Jakarta - Asuransi kesehatan sosial BPJS Kesehatan sudah nyaris berjalan tiga tahun. Dari pendataan yang dilakukan, penyakit akibat rokok memakan porsi besar dalam anggaran asuransi kesehatan tersebut.
“Pada 2015 kami menghitung penyakit katastropik atau yang berbiaya tinggi menghabiskan 33 persen uang BPJS," kata Menteri Kesehatan Nila Moeloek saat peluncuran iklan layanan masyarakat untuk Hari Anti Tembakau di Jakarta, beberapa waktu lalu.
Nila menambahkan, penyakit kardiovaskular seperti jantung dan pembuluh darah menghabiskan dana sebesar Rp6,6 triliun pada 2015.
“Padahal, pada 2014, penyakit ini menghabiskan kalau tidak salah Rp3,5 triliun," kata dia.

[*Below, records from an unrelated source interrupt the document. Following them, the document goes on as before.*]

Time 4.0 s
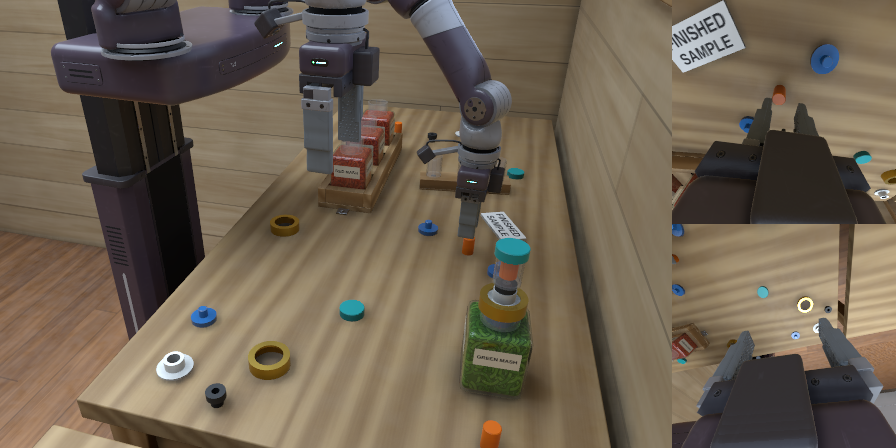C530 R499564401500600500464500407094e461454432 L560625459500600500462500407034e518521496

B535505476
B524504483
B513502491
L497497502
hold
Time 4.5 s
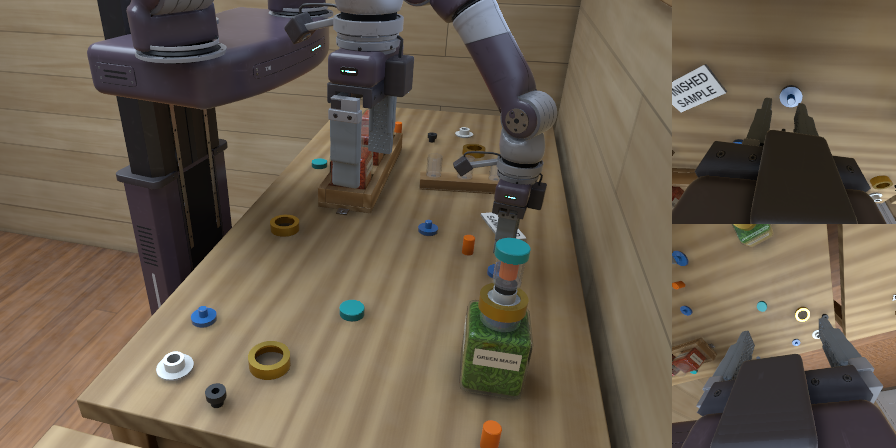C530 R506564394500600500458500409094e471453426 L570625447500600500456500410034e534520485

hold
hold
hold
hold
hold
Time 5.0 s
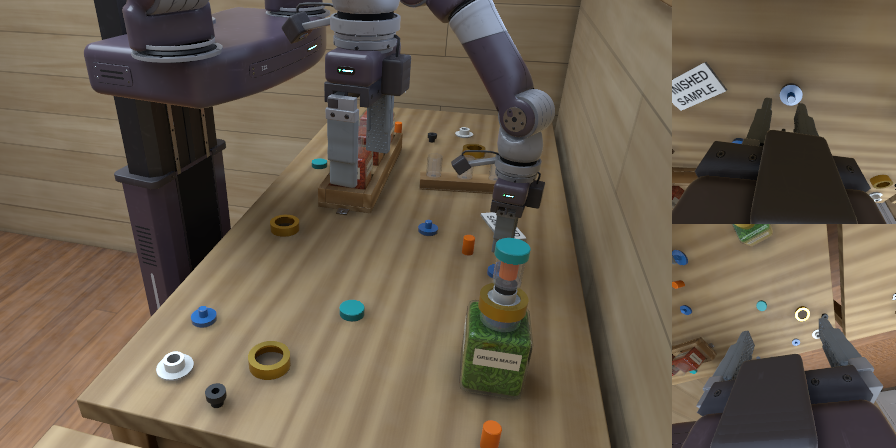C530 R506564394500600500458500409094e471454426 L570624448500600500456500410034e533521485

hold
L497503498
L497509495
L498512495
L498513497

Penyakit katastropik adalah penyakit yang membutuhkan biaya tinggi, dan kebanyakan kronik. Beberapa di antaranya adalah hipertensi dan jantung yang termasuk dalam grup penyakit kardiovaskular, kemudian kanker dan diabetes.

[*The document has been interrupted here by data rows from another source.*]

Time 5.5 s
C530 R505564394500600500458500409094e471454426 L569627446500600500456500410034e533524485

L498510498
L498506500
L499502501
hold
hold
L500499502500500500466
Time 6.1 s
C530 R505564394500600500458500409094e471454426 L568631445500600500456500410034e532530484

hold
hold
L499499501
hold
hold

Melalui BPJS Kesehatan, akses masyarakat untuk mengobati penyakit katastropik menjadi luas. Imbasnya, sejak berlakunya BPJS Kesehatan pada 2014, lonjakan penderita katastropik membanjiri beragam fasilitas kesehatan yang menerima BPJS.
Menurut catatan Kementerian Kesehatan pada kuartal ketiga 2015, yang dibeberkan oleh Staf Khusus Menteri Kesehatan Diah S Saminarsih beberapa waktu lalu, tercatat penyakit jantung paling banyak dilaporkan dan ditebus biayanya oleh BPJS Kesehatan sebanyak 3,95 juta kasus.

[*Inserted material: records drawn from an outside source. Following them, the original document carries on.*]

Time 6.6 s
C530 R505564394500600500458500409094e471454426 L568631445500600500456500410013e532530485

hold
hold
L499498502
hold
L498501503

Disusul penyakit ginjal kronik sejumlah 1,2 juta kasus, kanker 724 ribu kasus, stroke 468 ribu kasus, dan kemudian diikuti oleh hepatitis, thalasemia, dan haemophilia.
Sementara menurut Menkes, dari 125 ribu penderita kanker yang ditanggung oleh BPJS, anggaran yang sudah terpakai untuk mengobati pasien kanker mencapai Rp2,5 triliun. Dengan kata lain, satu orang penderita kanker anggota BPJS membutuhkan sekitar Rp200 juta untuk biaya pengobatan.
Beberapa penyakit tersebut di atas, banyak diantaranya merupakan akibat penggunaan rokok. Data yang dirilis oleh Tobacco Control Support Center (TCSC) IAKMI menyebutkan pada 2013 diperkirakan sebanyak 1.741.727 kematian terjadi akibat rokok.
Sedangkan untuk biaya perawatan, TCSC IAKMI menyebut total uang yang habis untuk rawat jalan dan inap penderita penyakit akibat tembakau mencapai Rp5,35 triliun pada 2013.
World Economic Forum (WEF) mengatakan bahwa penggunaan tembakau jadi faktor utama Penyakit Tidak Menular (PTM) seperti jantung, kanker, pernapasan kronik, dan diabetes. Penyakit-penyakit tersebut dapat membebani ekonomi Indonesia hingga US$4,5 triliun atau Rp61,3 quadrilion hingga 2030 nanti.
Menurut WEF seperti yang dirilis CNBC, ada dua faktor yang menyebabkan kenaikan angka PTM. WEF menyatakan faktor pertama adalah penurunan kesuburan dan kematian hingga menyebabkan populasi lansia di masyarakat membludak.
Kemudian pertumbuhan ekonomi yang disertai urbanisasi dengan cepat menyebabkan prevalensi faktor risiko seperti penggunaan tembakau, alkohol, dan gaya hidup yang buruk.
"Kalau kondisi ini tidak dicegah, atau pencegahan ini tidak berjalan, saya sedih rasanya," kata Nila. "Saat ini BPJS sudah diikuti 165 juta orang dengan 92,4 juta orang ditanggung pemerintah karena tidak mampu. Kalau kondisi ini tidak diubah, negara akan terus merugi.”